As well as falling short of their pledges, developed countries didn’t make good on plans to detail the destination and nature of their payments and make them more transparent, the International Institute for Environment and Development said.
“Without transparency about how and when rich countries will meet their climate finance pledges, developing countries are left unable to plan to adequately address and respond to climate change,” Timmons Roberts, a co-author of the IIED report from Brown University in Providence, Rhode Island, said in a statement.
The IIED is a London-based policy research organization founded in 1971 to advise individuals and organizations about sustainable development. It made an assessment of what each nation’s fair share of the aid would be, since there was no breakdown in 2009 of who would pay what. The IIED’s estimates are based on the historical emissions of the nations and the size of their economies.

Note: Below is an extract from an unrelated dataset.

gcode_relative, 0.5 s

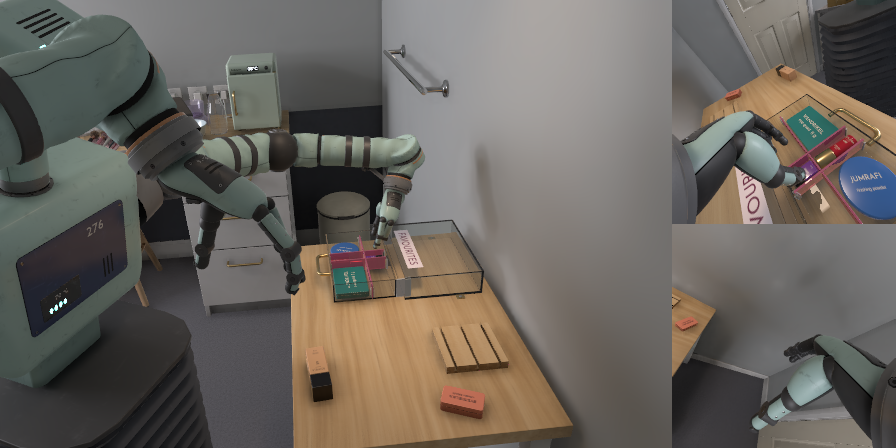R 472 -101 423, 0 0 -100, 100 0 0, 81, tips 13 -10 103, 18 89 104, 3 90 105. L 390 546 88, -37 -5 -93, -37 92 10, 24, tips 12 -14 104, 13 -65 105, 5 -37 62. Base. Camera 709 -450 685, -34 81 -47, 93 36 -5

Only two out of 10 donors assessed by the IIED -- Norway and Japan -- paid out their “fair share,” according to the research, which collated data taken from reports submitted to the UN Framework Convention on Climate Change through May 2012. It didn’t include promises from the EU, Canada and New Zealand for an additional $3.9 billion or a U.S. commitment to pay an unspecified amount of aid during the period.
Only Switzerland was deemed to have passed a test of transparency in its payments. Metrics for transparency include spelling out what projects were funded, where they are, whether the aid is in loans or grant form and whether the money is destined to fighting climate change, known as mitigation, or defending against its effects, which the envoys call adaptation.
According to the IIED report, Japan led commitments with $9.6 billion, followed by the 27-nation European Union with $6.4 billion, the U.S. at $5.1 billion and Canada with $1 billion. Norway paid out $710 million, which the study estimated was almost five times its share.
Artur Runge Metzger, lead climate negotiator for the European Commission, said the EU has now come up with its final tranche of aid, bringing the bloc’s total to 7.2 billion euros ($9.3 billion).
“We certainly have fully delivered on fast start finance and honored our commitments,” Runge Metzger told reporters yesterday in Doha. “That’s not a small achievement, particularly if you take a look around in Europe at the public finance situation we’ve been facing for a number of years,” he said, a reference to budget cuts across the region.
Even so, one of the eight “unmet promises” described by the IIED report is that the aid should be “new and additional,” over and above existing aid budgets when the promise was made at the UN talks in Copenhagen in 2009.
If the money were new, it would be reflected in higher aid budgets, according to the study. It cited a report by the Organization for Economic Cooperation & Development, which found aid budgets by OECD nations rose by $11.7 billion between 2008 and 2011. That covered all aid, for all purposes, including health and education.
Other unmet pledges include a failure to direct sufficient funding to the most vulnerable nations, an unequal division of payments that favored mitigation projects over adaptation, and a failure for all of the support to come in the form of debt-free finance.
“It is past time to meet the long-agreed principles: new and additional, predictable, and adequate climate finance,” the authors wrote. “Beneficiary nations are gravely concerned that fast-start finance must not be money reallocated from previous promises on basic needs, such as health and education.”